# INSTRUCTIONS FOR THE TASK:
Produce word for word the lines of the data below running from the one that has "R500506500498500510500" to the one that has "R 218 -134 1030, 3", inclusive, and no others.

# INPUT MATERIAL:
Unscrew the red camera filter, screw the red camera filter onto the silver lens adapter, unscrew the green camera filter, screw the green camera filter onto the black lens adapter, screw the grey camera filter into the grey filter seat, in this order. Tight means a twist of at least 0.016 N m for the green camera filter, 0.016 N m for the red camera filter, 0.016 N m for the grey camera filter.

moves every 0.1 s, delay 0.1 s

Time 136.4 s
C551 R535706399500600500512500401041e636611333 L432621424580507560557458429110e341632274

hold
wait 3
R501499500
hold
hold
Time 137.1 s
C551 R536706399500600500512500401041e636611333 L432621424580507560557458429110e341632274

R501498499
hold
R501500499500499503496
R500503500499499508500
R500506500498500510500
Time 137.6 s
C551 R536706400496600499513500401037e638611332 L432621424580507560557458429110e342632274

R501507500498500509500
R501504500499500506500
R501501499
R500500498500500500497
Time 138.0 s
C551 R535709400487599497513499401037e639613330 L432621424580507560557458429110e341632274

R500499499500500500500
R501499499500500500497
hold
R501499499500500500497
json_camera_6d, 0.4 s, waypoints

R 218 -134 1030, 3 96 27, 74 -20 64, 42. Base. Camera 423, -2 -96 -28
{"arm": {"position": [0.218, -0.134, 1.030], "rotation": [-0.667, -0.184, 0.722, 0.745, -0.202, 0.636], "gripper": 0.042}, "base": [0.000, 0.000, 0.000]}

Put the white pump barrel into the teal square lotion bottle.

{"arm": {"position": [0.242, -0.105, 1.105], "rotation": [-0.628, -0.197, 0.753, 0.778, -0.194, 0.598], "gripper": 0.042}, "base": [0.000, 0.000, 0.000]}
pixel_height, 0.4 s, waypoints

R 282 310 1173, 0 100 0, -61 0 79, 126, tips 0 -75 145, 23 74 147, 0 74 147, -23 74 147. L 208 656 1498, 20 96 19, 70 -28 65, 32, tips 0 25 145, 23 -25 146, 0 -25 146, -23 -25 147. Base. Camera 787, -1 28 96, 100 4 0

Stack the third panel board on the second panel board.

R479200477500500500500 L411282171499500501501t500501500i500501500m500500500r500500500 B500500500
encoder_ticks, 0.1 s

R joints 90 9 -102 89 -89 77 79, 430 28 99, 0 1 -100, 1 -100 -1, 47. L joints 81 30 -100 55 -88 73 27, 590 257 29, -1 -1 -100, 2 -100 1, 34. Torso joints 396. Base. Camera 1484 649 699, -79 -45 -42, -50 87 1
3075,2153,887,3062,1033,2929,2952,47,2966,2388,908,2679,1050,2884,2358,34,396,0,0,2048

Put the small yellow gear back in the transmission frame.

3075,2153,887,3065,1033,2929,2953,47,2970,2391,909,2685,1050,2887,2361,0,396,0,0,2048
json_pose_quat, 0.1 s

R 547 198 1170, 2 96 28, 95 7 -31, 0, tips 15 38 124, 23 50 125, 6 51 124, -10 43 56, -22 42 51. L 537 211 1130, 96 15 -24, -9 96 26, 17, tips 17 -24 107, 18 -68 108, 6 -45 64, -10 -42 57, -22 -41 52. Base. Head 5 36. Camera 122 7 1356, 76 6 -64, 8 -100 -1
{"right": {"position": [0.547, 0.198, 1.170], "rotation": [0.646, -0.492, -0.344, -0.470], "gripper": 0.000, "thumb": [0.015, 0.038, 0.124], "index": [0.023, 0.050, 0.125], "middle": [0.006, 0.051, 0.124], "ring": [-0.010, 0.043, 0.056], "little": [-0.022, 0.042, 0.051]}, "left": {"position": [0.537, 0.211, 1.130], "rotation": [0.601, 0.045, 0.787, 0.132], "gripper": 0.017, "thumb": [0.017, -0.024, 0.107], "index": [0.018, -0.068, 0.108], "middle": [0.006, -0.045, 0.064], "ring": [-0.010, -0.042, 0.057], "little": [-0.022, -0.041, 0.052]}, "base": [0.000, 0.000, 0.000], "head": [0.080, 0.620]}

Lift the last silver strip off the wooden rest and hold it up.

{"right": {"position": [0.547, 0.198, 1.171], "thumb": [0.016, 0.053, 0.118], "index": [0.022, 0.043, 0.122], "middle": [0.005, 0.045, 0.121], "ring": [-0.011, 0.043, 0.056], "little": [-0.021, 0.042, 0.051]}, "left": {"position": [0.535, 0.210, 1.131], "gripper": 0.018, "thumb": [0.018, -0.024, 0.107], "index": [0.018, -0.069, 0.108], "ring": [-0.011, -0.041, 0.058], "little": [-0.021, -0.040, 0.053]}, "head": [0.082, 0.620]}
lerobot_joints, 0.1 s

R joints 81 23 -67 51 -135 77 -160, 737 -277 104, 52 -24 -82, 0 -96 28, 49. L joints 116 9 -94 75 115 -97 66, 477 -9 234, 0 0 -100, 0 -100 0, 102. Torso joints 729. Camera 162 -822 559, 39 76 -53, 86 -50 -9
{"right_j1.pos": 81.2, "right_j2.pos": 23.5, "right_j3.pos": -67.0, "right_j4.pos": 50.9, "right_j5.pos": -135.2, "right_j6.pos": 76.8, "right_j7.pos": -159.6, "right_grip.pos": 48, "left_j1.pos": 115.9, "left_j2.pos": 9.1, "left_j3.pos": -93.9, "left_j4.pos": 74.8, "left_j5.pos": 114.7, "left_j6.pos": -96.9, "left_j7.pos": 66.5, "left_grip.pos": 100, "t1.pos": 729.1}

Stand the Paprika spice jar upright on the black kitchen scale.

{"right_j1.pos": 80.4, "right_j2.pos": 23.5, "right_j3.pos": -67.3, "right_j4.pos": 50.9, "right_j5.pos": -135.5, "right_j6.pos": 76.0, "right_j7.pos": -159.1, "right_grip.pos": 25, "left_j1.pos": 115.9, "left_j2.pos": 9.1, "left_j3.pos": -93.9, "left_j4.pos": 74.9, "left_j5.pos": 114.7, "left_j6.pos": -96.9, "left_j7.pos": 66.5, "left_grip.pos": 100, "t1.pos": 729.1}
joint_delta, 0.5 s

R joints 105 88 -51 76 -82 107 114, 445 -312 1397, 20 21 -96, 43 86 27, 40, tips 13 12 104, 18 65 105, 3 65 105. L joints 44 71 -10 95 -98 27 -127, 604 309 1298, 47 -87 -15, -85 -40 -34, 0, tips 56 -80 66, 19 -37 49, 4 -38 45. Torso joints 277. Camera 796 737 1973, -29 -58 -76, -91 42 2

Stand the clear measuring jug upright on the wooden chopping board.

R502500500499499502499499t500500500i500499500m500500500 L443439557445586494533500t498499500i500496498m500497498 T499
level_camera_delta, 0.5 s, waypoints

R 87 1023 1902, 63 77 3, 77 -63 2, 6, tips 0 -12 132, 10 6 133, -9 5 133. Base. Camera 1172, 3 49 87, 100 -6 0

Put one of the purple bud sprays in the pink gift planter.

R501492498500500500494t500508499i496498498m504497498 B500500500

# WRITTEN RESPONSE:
R500506500498500510500
Time 137.6 s
C551 R536706400496600499513500401037e638611332 L432621424580507560557458429110e342632274

R501507500498500509500
R501504500499500506500
R501501499
R500500498500500500497
Time 138.0 s
C551 R535709400487599497513499401037e639613330 L432621424580507560557458429110e341632274

R500499499500500500500
R501499499500500500497
hold
R501499499500500500497
json_camera_6d, 0.4 s, waypoints

R 218 -134 1030, 3 96 27, 74 -20 64, 42. Base. Camera 423, -2 -96 -28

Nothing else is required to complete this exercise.